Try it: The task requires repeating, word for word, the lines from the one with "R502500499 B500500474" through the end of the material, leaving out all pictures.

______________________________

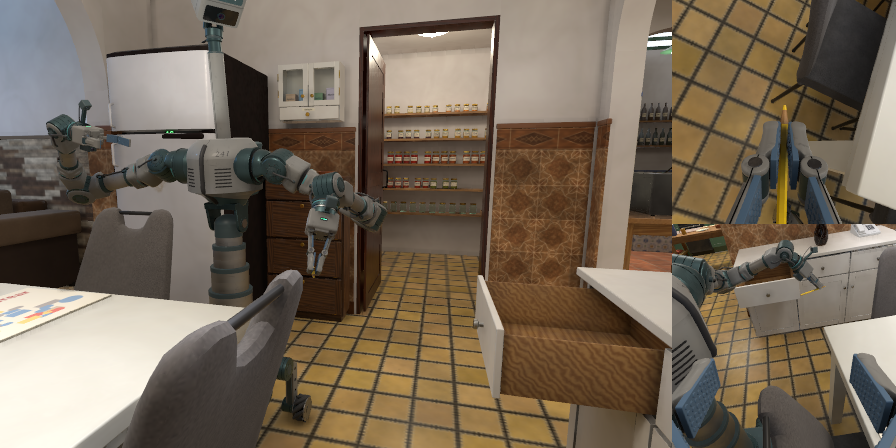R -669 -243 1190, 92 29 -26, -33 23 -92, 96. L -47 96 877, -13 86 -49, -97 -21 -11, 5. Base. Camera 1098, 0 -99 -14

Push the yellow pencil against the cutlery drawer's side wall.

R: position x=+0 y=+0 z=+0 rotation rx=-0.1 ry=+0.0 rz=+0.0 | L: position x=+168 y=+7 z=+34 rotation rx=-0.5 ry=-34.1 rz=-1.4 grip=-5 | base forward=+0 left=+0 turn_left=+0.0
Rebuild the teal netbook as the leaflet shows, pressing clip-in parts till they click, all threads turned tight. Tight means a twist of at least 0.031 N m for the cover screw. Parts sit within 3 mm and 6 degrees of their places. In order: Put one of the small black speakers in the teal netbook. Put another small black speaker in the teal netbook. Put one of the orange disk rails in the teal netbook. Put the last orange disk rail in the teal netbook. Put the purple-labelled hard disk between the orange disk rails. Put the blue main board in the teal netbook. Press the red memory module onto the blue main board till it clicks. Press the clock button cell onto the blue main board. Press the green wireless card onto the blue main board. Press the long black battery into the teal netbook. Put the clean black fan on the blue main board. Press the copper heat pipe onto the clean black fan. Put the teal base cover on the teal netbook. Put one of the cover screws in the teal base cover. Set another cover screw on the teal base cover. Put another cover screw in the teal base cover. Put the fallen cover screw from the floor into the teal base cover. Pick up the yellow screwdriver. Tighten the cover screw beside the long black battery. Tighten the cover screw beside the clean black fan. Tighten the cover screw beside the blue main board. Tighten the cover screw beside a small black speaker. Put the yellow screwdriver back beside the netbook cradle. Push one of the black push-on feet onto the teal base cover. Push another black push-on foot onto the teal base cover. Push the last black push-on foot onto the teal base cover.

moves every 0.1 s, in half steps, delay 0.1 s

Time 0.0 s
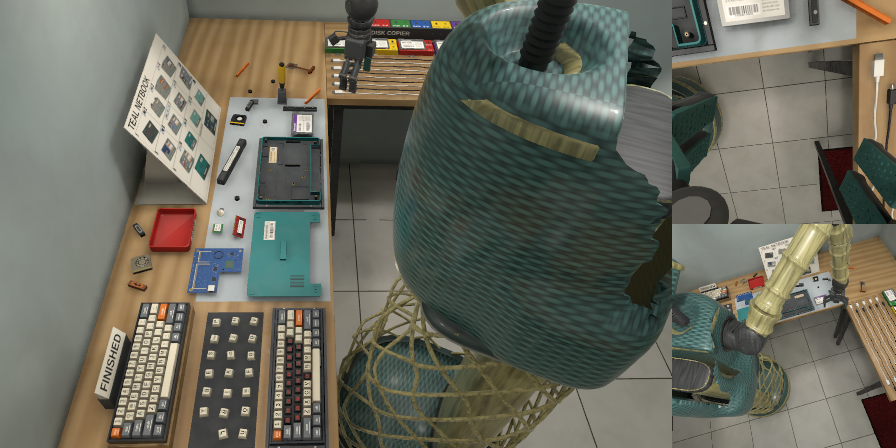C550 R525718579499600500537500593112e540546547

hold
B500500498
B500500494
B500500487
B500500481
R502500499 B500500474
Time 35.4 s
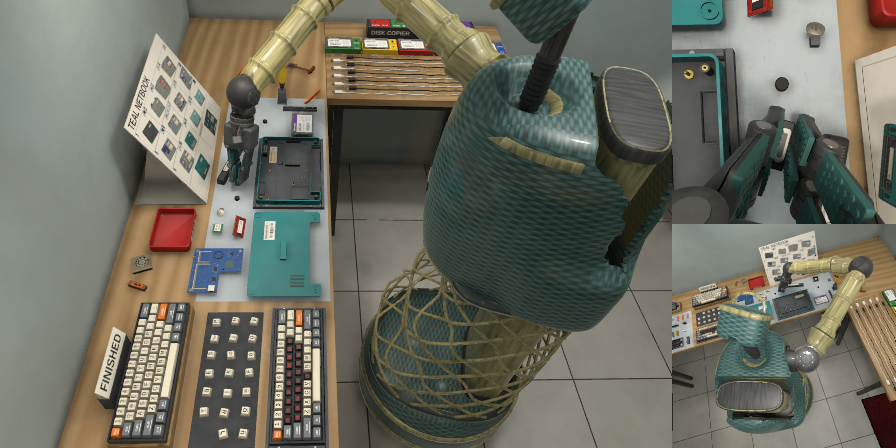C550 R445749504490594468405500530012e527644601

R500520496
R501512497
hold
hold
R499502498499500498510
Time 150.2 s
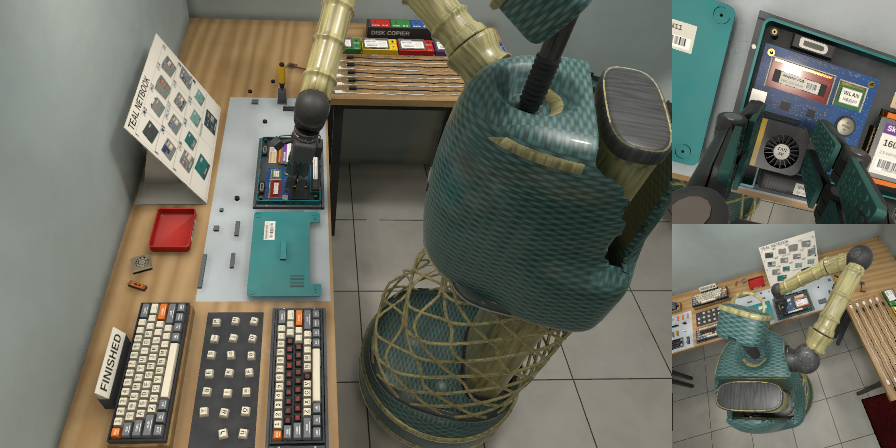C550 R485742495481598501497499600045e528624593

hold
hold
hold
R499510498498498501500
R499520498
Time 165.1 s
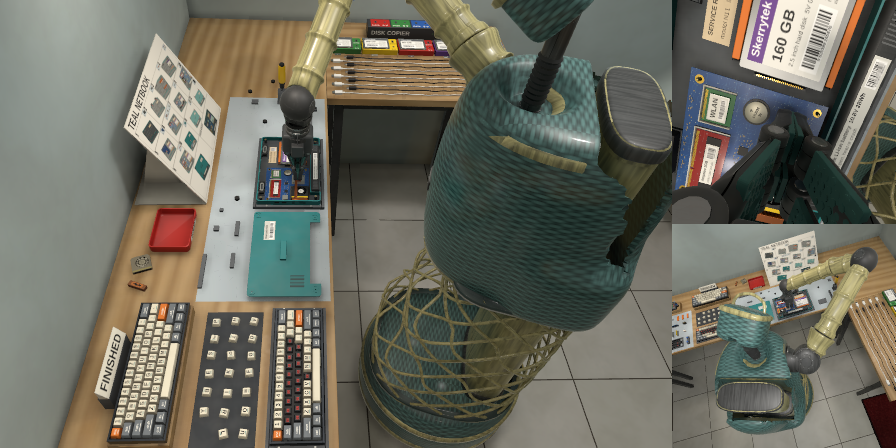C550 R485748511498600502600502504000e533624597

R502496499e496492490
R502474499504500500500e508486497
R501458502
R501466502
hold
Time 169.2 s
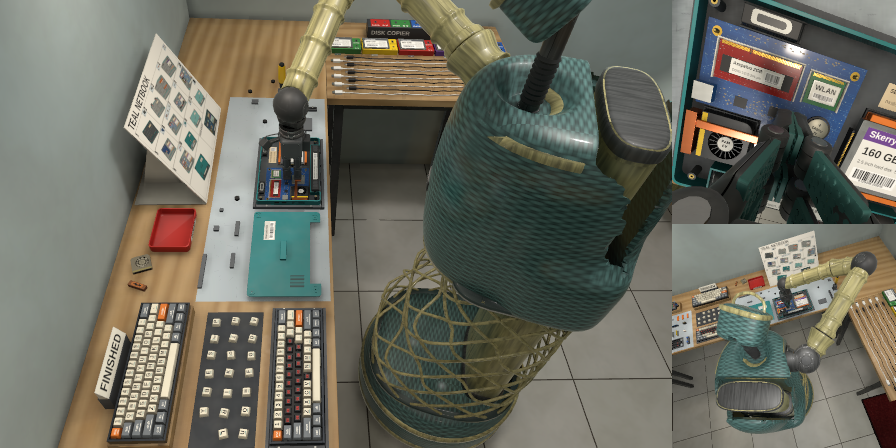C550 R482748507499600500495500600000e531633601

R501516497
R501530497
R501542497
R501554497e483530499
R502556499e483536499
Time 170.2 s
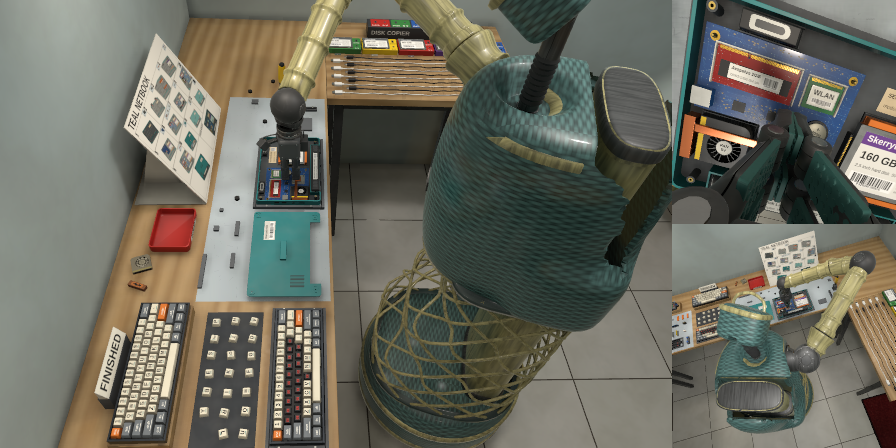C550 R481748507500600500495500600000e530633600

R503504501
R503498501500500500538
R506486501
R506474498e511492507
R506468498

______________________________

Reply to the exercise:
R502500499 B500500474
Time 35.4 s
C550 R445749504490594468405500530012e527644601

R500520496
R501512497
hold
hold
R499502498499500498510
Time 150.2 s
C550 R485742495481598501497499600045e528624593

hold
hold
hold
R499510498498498501500
R499520498
Time 165.1 s
C550 R485748511498600502600502504000e533624597

R502496499e496492490
R502474499504500500500e508486497
R501458502
R501466502
hold
Time 169.2 s
C550 R482748507499600500495500600000e531633601

R501516497
R501530497
R501542497
R501554497e483530499
R502556499e483536499
Time 170.2 s
C550 R481748507500600500495500600000e530633600

R503504501
R503498501500500500538
R506486501
R506474498e511492507
R506468498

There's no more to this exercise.